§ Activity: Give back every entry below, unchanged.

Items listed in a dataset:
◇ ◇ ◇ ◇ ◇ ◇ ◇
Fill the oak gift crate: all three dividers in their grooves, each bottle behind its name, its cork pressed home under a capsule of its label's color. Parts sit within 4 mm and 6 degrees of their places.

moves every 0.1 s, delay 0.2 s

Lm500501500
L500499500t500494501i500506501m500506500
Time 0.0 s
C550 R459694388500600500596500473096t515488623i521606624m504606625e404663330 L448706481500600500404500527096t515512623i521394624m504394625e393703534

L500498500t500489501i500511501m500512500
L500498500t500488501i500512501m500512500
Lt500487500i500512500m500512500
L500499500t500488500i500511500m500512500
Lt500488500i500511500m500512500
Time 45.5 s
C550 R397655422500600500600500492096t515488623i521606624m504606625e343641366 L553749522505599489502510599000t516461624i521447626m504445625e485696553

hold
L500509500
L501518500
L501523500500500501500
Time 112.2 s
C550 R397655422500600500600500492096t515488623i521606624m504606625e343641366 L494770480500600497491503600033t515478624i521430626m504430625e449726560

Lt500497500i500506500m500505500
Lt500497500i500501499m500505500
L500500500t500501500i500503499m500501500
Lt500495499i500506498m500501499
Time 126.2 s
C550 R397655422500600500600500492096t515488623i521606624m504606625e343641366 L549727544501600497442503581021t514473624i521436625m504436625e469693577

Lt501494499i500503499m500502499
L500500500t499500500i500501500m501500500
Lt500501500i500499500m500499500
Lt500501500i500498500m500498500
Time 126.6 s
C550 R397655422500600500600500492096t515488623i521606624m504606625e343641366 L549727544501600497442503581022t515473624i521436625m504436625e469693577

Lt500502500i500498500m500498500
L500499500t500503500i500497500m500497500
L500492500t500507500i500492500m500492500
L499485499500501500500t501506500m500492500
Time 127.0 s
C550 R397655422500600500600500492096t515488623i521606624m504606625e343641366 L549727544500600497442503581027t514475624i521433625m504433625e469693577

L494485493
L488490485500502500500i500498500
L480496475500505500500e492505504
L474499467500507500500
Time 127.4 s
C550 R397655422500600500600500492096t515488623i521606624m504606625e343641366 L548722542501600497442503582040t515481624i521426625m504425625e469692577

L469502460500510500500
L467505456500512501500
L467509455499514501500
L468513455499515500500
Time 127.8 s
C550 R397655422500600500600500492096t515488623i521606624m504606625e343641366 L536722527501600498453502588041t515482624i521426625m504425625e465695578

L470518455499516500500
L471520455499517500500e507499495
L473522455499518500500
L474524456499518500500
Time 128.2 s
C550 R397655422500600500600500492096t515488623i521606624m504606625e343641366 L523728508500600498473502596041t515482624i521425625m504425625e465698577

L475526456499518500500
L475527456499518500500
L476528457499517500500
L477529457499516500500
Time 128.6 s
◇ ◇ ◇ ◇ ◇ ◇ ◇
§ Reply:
Fill the oak gift crate: all three dividers in their grooves, each bottle behind its name, its cork pressed home under a capsule of its label's color. Parts sit within 4 mm and 6 degrees of their places.

moves every 0.1 s, delay 0.2 s

Lm500501500
L500499500t500494501i500506501m500506500
Time 0.0 s
C550 R459694388500600500596500473096t515488623i521606624m504606625e404663330 L448706481500600500404500527096t515512623i521394624m504394625e393703534

L500498500t500489501i500511501m500512500
L500498500t500488501i500512501m500512500
Lt500487500i500512500m500512500
L500499500t500488500i500511500m500512500
Lt500488500i500511500m500512500
Time 45.5 s
C550 R397655422500600500600500492096t515488623i521606624m504606625e343641366 L553749522505599489502510599000t516461624i521447626m504445625e485696553

hold
L500509500
L501518500
L501523500500500501500
Time 112.2 s
C550 R397655422500600500600500492096t515488623i521606624m504606625e343641366 L494770480500600497491503600033t515478624i521430626m504430625e449726560

Lt500497500i500506500m500505500
Lt500497500i500501499m500505500
L500500500t500501500i500503499m500501500
Lt500495499i500506498m500501499
Time 126.2 s
C550 R397655422500600500600500492096t515488623i521606624m504606625e343641366 L549727544501600497442503581021t514473624i521436625m504436625e469693577

Lt501494499i500503499m500502499
L500500500t499500500i500501500m501500500
Lt500501500i500499500m500499500
Lt500501500i500498500m500498500
Time 126.6 s
C550 R397655422500600500600500492096t515488623i521606624m504606625e343641366 L549727544501600497442503581022t515473624i521436625m504436625e469693577

Lt500502500i500498500m500498500
L500499500t500503500i500497500m500497500
L500492500t500507500i500492500m500492500
L499485499500501500500t501506500m500492500
Time 127.0 s
C550 R397655422500600500600500492096t515488623i521606624m504606625e343641366 L549727544500600497442503581027t514475624i521433625m504433625e469693577

L494485493
L488490485500502500500i500498500
L480496475500505500500e492505504
L474499467500507500500
Time 127.4 s
C550 R397655422500600500600500492096t515488623i521606624m504606625e343641366 L548722542501600497442503582040t515481624i521426625m504425625e469692577

L469502460500510500500
L467505456500512501500
L467509455499514501500
L468513455499515500500
Time 127.8 s
C550 R397655422500600500600500492096t515488623i521606624m504606625e343641366 L536722527501600498453502588041t515482624i521426625m504425625e465695578

L470518455499516500500
L471520455499517500500e507499495
L473522455499518500500
L474524456499518500500
Time 128.2 s
C550 R397655422500600500600500492096t515488623i521606624m504606625e343641366 L523728508500600498473502596041t515482624i521425625m504425625e465698577

L475526456499518500500
L475527456499518500500
L476528457499517500500
L477529457499516500500
Time 128.6 s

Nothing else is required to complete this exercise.